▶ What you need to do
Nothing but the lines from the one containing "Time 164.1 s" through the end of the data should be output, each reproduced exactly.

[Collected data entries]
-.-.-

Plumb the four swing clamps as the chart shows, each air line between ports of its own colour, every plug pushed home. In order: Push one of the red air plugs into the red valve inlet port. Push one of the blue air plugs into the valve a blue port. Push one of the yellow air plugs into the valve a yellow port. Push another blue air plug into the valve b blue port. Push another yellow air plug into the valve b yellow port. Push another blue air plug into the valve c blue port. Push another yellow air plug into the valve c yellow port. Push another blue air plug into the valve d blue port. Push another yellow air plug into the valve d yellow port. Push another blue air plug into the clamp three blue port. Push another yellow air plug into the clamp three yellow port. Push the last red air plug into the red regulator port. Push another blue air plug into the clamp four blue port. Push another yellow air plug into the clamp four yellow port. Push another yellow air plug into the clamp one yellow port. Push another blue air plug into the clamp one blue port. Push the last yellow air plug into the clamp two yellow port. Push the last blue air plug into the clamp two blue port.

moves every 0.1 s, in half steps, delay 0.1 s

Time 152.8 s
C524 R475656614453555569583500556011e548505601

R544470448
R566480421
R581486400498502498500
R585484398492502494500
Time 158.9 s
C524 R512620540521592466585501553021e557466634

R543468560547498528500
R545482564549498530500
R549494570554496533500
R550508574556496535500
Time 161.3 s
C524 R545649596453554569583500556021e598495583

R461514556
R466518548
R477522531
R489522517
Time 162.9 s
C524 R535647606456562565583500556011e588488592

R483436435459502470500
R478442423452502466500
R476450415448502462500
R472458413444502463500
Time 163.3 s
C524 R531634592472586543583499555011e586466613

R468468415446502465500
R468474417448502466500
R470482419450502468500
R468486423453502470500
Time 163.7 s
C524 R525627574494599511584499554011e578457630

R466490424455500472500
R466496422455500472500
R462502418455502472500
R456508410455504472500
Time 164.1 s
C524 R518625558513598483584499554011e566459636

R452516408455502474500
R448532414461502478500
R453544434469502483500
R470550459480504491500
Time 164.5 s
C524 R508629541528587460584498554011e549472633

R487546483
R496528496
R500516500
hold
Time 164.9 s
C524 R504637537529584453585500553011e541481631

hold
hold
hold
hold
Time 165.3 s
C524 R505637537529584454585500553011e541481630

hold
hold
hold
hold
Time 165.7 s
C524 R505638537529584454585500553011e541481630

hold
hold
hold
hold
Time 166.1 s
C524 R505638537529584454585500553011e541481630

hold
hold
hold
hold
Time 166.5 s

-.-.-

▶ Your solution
Time 164.1 s
C524 R518625558513598483584499554011e566459636

R452516408455502474500
R448532414461502478500
R453544434469502483500
R470550459480504491500
Time 164.5 s
C524 R508629541528587460584498554011e549472633

R487546483
R496528496
R500516500
hold
Time 164.9 s
C524 R504637537529584453585500553011e541481631

hold
hold
hold
hold
Time 165.3 s
C524 R505637537529584454585500553011e541481630

hold
hold
hold
hold
Time 165.7 s
C524 R505638537529584454585500553011e541481630

hold
hold
hold
hold
Time 166.1 s
C524 R505638537529584454585500553011e541481630

hold
hold
hold
hold
Time 166.5 s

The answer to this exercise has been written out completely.